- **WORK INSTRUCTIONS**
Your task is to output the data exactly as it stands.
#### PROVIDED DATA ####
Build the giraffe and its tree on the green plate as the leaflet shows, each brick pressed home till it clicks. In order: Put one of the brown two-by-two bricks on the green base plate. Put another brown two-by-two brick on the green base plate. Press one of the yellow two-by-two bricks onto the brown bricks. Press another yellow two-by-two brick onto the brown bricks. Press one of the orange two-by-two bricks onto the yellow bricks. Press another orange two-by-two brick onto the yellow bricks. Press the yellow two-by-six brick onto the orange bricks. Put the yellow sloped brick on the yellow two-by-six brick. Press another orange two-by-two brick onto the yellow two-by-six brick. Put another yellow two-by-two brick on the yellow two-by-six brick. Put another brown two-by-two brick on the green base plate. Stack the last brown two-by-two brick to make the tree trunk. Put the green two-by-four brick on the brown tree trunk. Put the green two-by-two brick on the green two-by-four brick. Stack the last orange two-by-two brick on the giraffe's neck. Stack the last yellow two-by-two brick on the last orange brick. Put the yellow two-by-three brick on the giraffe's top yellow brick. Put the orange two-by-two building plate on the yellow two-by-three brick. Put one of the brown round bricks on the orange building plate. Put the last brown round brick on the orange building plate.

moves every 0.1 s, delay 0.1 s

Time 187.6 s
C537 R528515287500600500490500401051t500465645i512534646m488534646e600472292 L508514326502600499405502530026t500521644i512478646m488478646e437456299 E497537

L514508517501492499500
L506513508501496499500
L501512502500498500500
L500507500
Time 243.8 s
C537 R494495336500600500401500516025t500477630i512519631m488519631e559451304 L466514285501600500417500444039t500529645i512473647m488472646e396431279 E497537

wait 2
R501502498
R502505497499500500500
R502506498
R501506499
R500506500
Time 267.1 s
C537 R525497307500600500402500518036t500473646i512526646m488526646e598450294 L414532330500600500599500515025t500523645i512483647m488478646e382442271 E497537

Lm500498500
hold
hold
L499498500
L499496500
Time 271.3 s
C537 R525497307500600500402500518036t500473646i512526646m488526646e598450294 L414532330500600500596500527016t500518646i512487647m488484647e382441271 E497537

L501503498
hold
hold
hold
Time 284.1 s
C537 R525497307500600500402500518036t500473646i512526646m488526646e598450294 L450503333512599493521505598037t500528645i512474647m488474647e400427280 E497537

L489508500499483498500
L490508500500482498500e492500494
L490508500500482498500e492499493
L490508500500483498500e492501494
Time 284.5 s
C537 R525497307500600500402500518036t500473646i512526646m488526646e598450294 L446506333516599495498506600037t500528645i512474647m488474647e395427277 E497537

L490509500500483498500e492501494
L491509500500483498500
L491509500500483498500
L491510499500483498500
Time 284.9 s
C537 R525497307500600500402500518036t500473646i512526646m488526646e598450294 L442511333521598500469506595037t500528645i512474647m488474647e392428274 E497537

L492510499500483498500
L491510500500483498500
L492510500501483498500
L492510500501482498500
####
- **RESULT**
Build the giraffe and its tree on the green plate as the leaflet shows, each brick pressed home till it clicks. In order: Put one of the brown two-by-two bricks on the green base plate. Put another brown two-by-two brick on the green base plate. Press one of the yellow two-by-two bricks onto the brown bricks. Press another yellow two-by-two brick onto the brown bricks. Press one of the orange two-by-two bricks onto the yellow bricks. Press another orange two-by-two brick onto the yellow bricks. Press the yellow two-by-six brick onto the orange bricks. Put the yellow sloped brick on the yellow two-by-six brick. Press another orange two-by-two brick onto the yellow two-by-six brick. Put another yellow two-by-two brick on the yellow two-by-six brick. Put another brown two-by-two brick on the green base plate. Stack the last brown two-by-two brick to make the tree trunk. Put the green two-by-four brick on the brown tree trunk. Put the green two-by-two brick on the green two-by-four brick. Stack the last orange two-by-two brick on the giraffe's neck. Stack the last yellow two-by-two brick on the last orange brick. Put the yellow two-by-three brick on the giraffe's top yellow brick. Put the orange two-by-two building plate on the yellow two-by-three brick. Put one of the brown round bricks on the orange building plate. Put the last brown round brick on the orange building plate.

moves every 0.1 s, delay 0.1 s

Time 187.6 s
C537 R528515287500600500490500401051t500465645i512534646m488534646e600472292 L508514326502600499405502530026t500521644i512478646m488478646e437456299 E497537

L514508517501492499500
L506513508501496499500
L501512502500498500500
L500507500
Time 243.8 s
C537 R494495336500600500401500516025t500477630i512519631m488519631e559451304 L466514285501600500417500444039t500529645i512473647m488472646e396431279 E497537

wait 2
R501502498
R502505497499500500500
R502506498
R501506499
R500506500
Time 267.1 s
C537 R525497307500600500402500518036t500473646i512526646m488526646e598450294 L414532330500600500599500515025t500523645i512483647m488478646e382442271 E497537

Lm500498500
hold
hold
L499498500
L499496500
Time 271.3 s
C537 R525497307500600500402500518036t500473646i512526646m488526646e598450294 L414532330500600500596500527016t500518646i512487647m488484647e382441271 E497537

L501503498
hold
hold
hold
Time 284.1 s
C537 R525497307500600500402500518036t500473646i512526646m488526646e598450294 L450503333512599493521505598037t500528645i512474647m488474647e400427280 E497537

L489508500499483498500
L490508500500482498500e492500494
L490508500500482498500e492499493
L490508500500483498500e492501494
Time 284.5 s
C537 R525497307500600500402500518036t500473646i512526646m488526646e598450294 L446506333516599495498506600037t500528645i512474647m488474647e395427277 E497537

L490509500500483498500e492501494
L491509500500483498500
L491509500500483498500
L491510499500483498500
Time 284.9 s
C537 R525497307500600500402500518036t500473646i512526646m488526646e598450294 L442511333521598500469506595037t500528645i512474647m488474647e392428274 E497537

L492510499500483498500
L491510500500483498500
L492510500501483498500
L492510500501482498500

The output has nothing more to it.